为此,许超建议,将电影作品简称为视听作品;引进约定优先原则,即可解决网游、短视频等新形式的视听作品版权归属问题,此外不用修改。
视听作品著作权
归属于单位是可行的
“二审稿第17条对视听作品的分类和权利归属做了规定。对于这条规定,我认为太复杂,不利于视听作品的传播,不利于保障交易安全。”华东政法大学教授、博士生导师,中国版权协会副理事长王迁表示。
王迁提出两点理由。首先,他认为,无论电影作品还是以类似摄制电影的方法创作的作品,著作权归属是相同的。第17条把视听作品分为电影、电视剧作品和其他视听作品之后,著作权归属发生巨大变化,这意味着必须要分清一种视听作品到底是电影、电视剧作品还是其他视听作品,有时容易区分,但是很多时候不容易区分。

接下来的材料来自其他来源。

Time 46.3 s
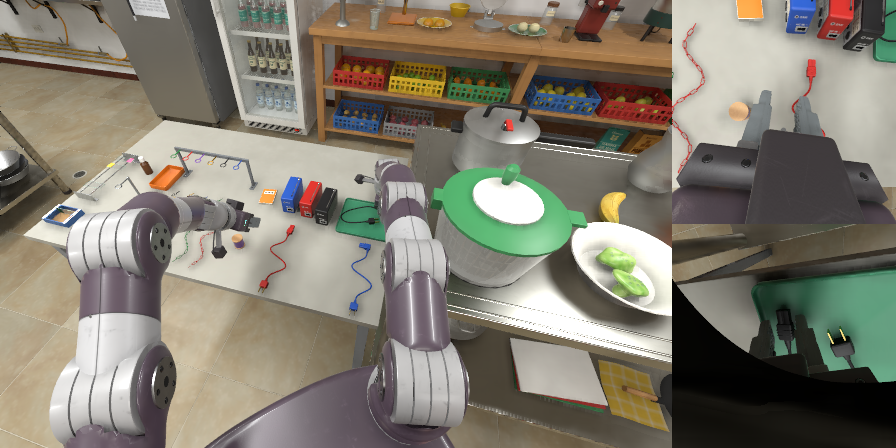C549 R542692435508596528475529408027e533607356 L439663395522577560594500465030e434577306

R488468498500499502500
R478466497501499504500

其次,如果确认了这样的视听作品不是电影、电视剧作品,而是其他视听作品,就得分别来看是否属于职务作品、合作作品。若属于职务作品,又要看到底是特殊职务作品还是普通职务作品。
如果是特殊职务作品,著作权法规定了三种情况。由于职务作品的著作权归属的认定复杂,对于视听作品的利用者也就是第三人来说会遇到一系列困难。要搞清相关视频到底是不是职务作品,是特殊职务作品还是普通职务作品。就算是普通职务作品,还可能面临风险,那就是单位和个人已经通过合同把一部普通职务作品约定成特殊职务作品。而且,第三人还得弄清楚这个普通职务作品创作完成是否满两年,如果不满两年,单位有优先使用权。第三人利用作为职务作品的其他视听作品,会面临法律上很大的不确定性和风险。

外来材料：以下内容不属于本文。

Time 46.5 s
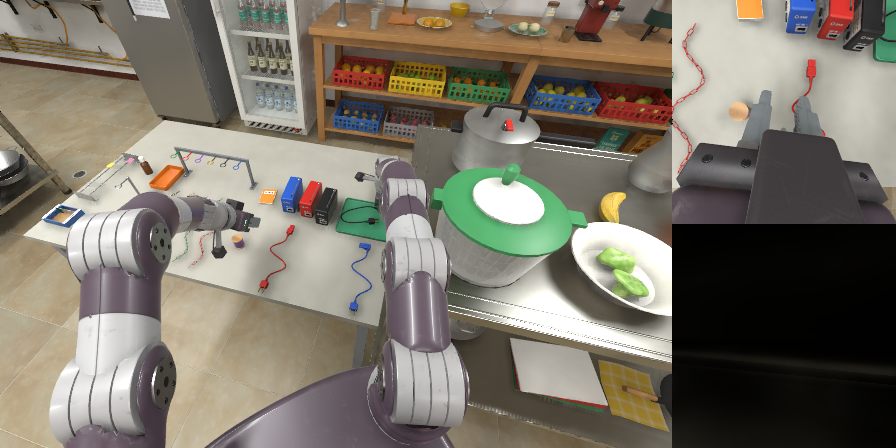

如果确定其他视听作品是合作作品,规则适用也很麻烦。因为视听作品一旦被认定为合作作品,它一定是不可分割的。二审稿规定,对于不可分割使用的合作作品,原则上著作权是归大家共同享有,行使著作权时,原则是协商一致行使。如果不能协商一致,又无正当理由,任何一方不得阻止他方行使除转让、许可他人专有使用、出质以外的其他权利。第三人要利用作为合作作品的其他视听作品,原则上必须取得全体合作作者的共同授权。假如只取得部分合作作者授权,就存在法律风险。

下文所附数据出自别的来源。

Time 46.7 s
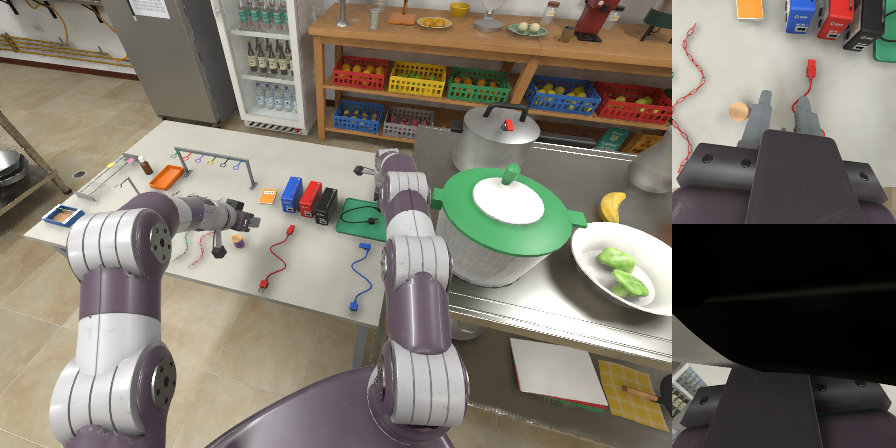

再次,在有些情况下,一部视听作品既是职务作品,又是合作作品。那么,这部视听作品到底按职务作品著作权归属规则处理,还是按合作作品著作权归属规则处理,很难判断。
王迁认为,视听作品通常需多人合作,以单位名义发布,由单位承担责任。在这种情况下,著作权法必须解决合作作品之间的关系以及合作者与单位之间的关系。要解决这样的关系,现行著作权法第15条规定将视听作品著作权归属于单位是可行的。
法律规定应更明晰利于司法判定
最高人民法院知识产权司法保护研究中心研究员、北京朝阳区人民法院知识产权庭原庭长林子英首先谈了她对二审稿第17条第一款的看法。
林子英认为,如果以视听作品本身的定义来讲,所有的类电作品都能涵盖进去,没有必要进行多层次的划分。目前对视听作品进行定义,目的是为了简化和统一判定标准,便于认知,但是,二审稿第17条的规定反而会造成司法实践中判定标准的混乱。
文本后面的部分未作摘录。